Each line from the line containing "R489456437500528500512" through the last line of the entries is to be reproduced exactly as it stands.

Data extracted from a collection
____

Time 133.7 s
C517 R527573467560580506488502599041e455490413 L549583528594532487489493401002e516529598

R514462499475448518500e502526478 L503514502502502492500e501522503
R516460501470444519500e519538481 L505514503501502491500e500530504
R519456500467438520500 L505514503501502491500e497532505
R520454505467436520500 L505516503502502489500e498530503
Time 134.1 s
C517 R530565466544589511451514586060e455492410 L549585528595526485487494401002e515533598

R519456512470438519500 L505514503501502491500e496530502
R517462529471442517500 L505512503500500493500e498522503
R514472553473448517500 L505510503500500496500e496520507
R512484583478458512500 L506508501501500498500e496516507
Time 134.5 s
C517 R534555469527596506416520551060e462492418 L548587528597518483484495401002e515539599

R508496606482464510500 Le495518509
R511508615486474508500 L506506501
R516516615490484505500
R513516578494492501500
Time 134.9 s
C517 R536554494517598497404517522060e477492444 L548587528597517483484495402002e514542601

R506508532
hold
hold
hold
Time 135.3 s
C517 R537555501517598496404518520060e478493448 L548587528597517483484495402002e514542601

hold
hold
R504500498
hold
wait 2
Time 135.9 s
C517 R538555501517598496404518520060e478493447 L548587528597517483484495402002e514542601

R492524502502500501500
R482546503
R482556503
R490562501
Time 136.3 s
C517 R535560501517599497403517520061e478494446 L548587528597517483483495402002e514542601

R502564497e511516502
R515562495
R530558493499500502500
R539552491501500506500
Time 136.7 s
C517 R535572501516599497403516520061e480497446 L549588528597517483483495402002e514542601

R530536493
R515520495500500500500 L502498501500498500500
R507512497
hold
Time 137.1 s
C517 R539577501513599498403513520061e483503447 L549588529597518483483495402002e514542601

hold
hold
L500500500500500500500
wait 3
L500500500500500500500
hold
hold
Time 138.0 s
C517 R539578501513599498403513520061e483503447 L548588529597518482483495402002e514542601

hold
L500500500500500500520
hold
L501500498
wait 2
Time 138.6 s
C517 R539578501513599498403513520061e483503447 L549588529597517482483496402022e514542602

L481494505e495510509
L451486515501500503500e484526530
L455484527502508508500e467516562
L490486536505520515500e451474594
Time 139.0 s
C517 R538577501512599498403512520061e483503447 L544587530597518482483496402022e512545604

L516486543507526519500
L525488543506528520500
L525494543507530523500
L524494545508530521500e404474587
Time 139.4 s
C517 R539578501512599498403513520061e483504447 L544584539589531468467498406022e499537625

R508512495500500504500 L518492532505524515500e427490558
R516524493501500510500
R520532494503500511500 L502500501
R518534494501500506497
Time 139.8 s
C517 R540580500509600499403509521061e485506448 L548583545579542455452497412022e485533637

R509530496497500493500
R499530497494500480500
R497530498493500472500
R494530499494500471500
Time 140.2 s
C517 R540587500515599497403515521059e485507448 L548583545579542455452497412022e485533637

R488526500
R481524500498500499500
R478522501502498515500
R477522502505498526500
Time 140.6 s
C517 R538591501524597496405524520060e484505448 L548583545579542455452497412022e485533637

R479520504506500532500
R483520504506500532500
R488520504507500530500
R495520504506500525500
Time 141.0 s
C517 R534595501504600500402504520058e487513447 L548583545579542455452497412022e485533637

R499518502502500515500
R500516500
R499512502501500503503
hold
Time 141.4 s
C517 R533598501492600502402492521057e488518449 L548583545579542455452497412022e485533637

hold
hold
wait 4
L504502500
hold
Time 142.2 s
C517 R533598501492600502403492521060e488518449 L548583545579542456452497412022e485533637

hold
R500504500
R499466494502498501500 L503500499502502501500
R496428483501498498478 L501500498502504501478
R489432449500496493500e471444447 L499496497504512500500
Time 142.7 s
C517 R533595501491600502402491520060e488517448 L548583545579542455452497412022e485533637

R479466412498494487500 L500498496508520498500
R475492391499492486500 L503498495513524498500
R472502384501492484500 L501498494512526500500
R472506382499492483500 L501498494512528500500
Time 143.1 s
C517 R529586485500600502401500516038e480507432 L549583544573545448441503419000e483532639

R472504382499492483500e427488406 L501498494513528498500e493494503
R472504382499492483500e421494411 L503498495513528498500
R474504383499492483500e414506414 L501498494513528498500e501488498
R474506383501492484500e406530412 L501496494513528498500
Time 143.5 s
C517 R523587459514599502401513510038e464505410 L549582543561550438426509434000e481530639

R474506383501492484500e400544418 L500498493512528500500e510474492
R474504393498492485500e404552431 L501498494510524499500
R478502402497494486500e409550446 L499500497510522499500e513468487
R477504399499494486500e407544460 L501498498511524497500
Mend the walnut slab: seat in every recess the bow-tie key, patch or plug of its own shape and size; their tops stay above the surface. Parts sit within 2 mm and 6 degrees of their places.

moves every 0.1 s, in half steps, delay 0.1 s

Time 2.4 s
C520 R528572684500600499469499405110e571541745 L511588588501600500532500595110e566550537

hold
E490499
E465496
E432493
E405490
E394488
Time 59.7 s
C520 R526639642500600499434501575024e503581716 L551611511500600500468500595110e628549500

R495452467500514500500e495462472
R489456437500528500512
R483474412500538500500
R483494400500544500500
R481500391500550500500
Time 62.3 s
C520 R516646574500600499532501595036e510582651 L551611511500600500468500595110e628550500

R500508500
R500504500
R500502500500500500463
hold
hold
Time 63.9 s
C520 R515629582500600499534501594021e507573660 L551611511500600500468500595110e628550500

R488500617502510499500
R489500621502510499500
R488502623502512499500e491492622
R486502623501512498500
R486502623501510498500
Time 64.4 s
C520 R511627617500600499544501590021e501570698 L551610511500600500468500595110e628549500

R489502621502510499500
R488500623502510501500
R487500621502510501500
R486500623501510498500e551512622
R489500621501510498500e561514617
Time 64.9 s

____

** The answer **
R489456437500528500512
R483474412500538500500
R483494400500544500500
R481500391500550500500
Time 62.3 s
C520 R516646574500600499532501595036e510582651 L551611511500600500468500595110e628550500

R500508500
R500504500
R500502500500500500463
hold
hold
Time 63.9 s
C520 R515629582500600499534501594021e507573660 L551611511500600500468500595110e628550500

R488500617502510499500
R489500621502510499500
R488502623502512499500e491492622
R486502623501512498500
R486502623501510498500
Time 64.4 s
C520 R511627617500600499544501590021e501570698 L551610511500600500468500595110e628549500

R489502621502510499500
R488500623502510501500
R487500621502510501500
R486500623501510498500e551512622
R489500621501510498500e561514617
Time 64.9 s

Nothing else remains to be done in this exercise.